Value investors typically look for bargains in either cheap assets or cheap cash flows. Stocks are rarely bargains when a company is prosperous and everyone loves it. Bargains are most often found under a cloud. And there are certainly clouds hanging over H&R Block (HRB) these days. Because investment returns are simply a function of what you pay versus what you receive, the drop in price at the end of February prompted another look.
Like many investors, I followed H&R Block for years as their network of company-owned and franchised locations grew across the U.S. Block’s leading market position, strong brand name and low capital requirements made it an attractive free cash flow generator with high returns on capital. Unfortunately, Block became heavily involved in subprime mortgage lending through its Option One subsidiary at exactly the wrong time. The mortgage losses began eating up all of the free cash flow from the core tax preparation business. Within the past couple years, Block has discontinued the mortgage origination business and sold its financial advisory business in order to return focus to its core tax prep business.
While Block still holds a substantial mortgage portfolio (most of which it purchased from Option One/Sand Canyon), its loss exposure is now at a manageable level. As of January 31, 2010, outstanding principal balance stood at about $733 million. About $465 million of this amount was subprime loans from Option One/Sand Canyon. The remaining $267 million was purchased from other sources and is generally considered prime. Loan loss allowance totaled $97 million, or 13% of the principal amount. This loss allowance is based on 27% of the loan amounts being 30+ days past due. This works out to about a 50% loss severity assumption on all 30+ days past due loans, which is fairly conservative. Even assuming a 50% default rate and a 50% average loss severity, losses would roughly double the current loss allowance of $97 million, which is quite manageable for a company that generated about $900 million in free cash flow in fiscal 2009.

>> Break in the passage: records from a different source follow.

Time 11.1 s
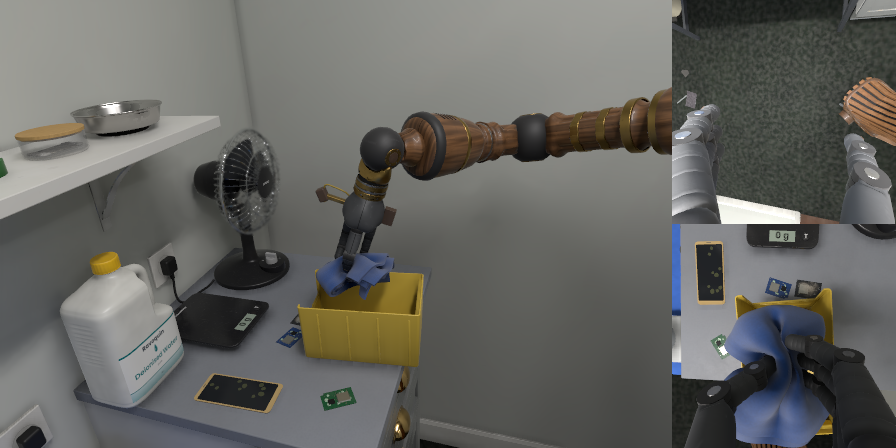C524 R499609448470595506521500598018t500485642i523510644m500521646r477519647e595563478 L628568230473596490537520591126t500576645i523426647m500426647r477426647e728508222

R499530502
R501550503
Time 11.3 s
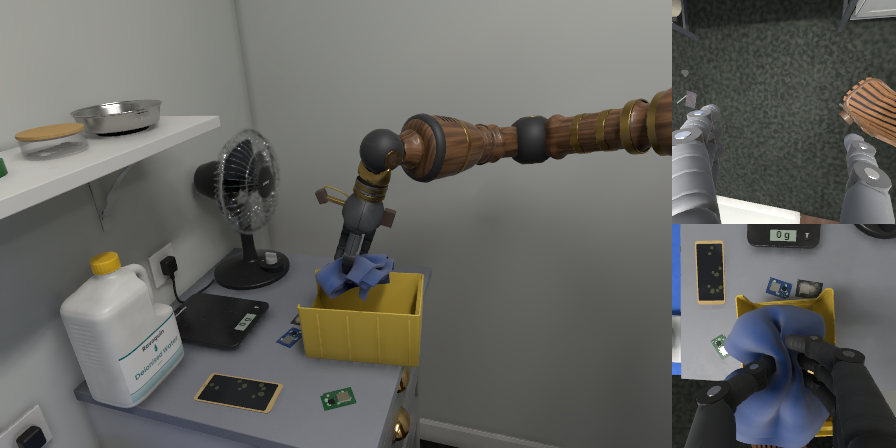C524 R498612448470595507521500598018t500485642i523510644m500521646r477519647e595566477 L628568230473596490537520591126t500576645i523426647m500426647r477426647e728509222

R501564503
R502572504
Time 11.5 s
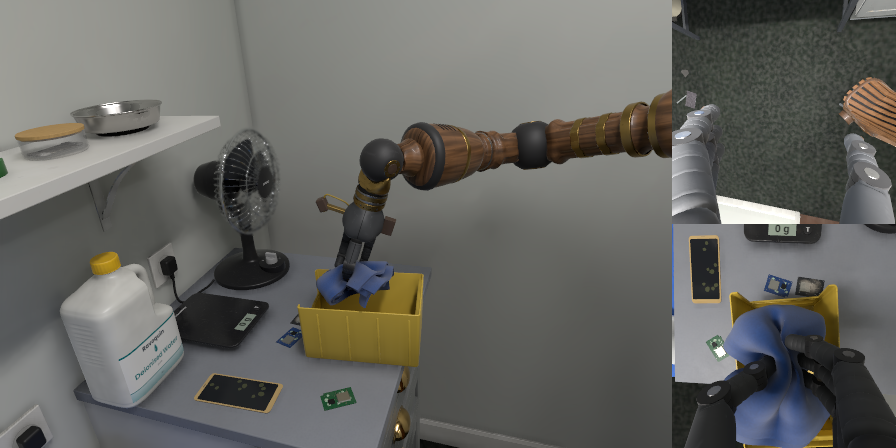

Another lingering concern is the deterioration of Block’s core retail tax preparation business. There is a possibility that the rate of expected deterioration is too high. Block filed 24.0 million returns in fiscal 2007 (21.5 million in U.S.), 24.6 million in 2008 (21.8 million in U.S.) and 24.0 million in 2009 (21.1 million in U.S.). These results are relatively flat, so factoring in a modest mid-single digit decline seems conservative.
Investors appear to be worried about the growing use of cheaper (and sometimes free), electronic, do-it-yourself tax preparation software. While Block dominates the retail do-it-for-me space, Intuit (INTU) clearly dominates the digital space. Although the trend towards digital tax prep is expected to increase, there are a couple of factors that may limit its use. First, some people are intimidated and/or bothered by numbers and taxes, and feel more comfortable having someone else do it for them. Second, Block offers a competing product. Block’s digital tax filings grew from 5.7 million in 2007 to 6.0 million in 2009, including online filings growing from 1.7 million in 2007 to 2.8 million in 2009.
The other concern that investors often have relates to Refund Anticipation Loans, or RALs. These loans are often subject to much negative publicity over high fees. RALs and similar products accounted for less than 4% of Block’s fiscal 2009 revenue. The number of Block filers using these products has gone down from 3.9 million in 2007 to 2.9 million in 2009. In other words, it would not be a terrible blow to Block’s business if RALs completely disappeared. On the positive side of the RAL issue, Block has been successful in securing RAL funding, while its main RAL competitor, Jackson Hewitt (JTX), has not.
H&R Block expects total IRS filings to decline 2.5% to 3.5% in 2010. This accompanied by an increase it digital filings (some of which will be lost to Intuit), could lead to top-line declines of 5% to 10%. However, potentially offsetting this decline could be an increase in average retail tax prep fee. Block has shown the ability to do this before, increasing its average fee per return filed from $165 in 2007, to $175 in 2008, to $187 in 2009. Similar increases should help stabilize Block’s top line. In addition, Block could easily cut its largest costs (occupancy and compensation) by consolidating underperforming offices, should the retail format continue to decline.
The last major concern is the same concern that has always existed in the tax prep business. Customer revenues are highly seasonal and generally only recur once per year, making year-to-year visibility difficult (although no more difficult than recurring revenue cycles for most goods and services). Offsetting this is the fact that most people must file taxes on a predictable schedule.
As with any investment, there are always going to be risks. Investing is a matter of eliminating the unacceptable risks and then handicapping the acceptable risks. With a respectable balance sheet and the subprime mortgage mess behind it, H&R Block should produce a generous stream of free cash flows well into the future—even if retail filings continue to decline. Investors may want to consider a small entry position at current price levels with an eye to average down under $15 per share. In the meantime, investors can collect a 3.5% dividend yield for their patience.
Disclosure: I do not currently own shares of HRB, but have recommended it to subscribers of IgnoreTheMarket.com.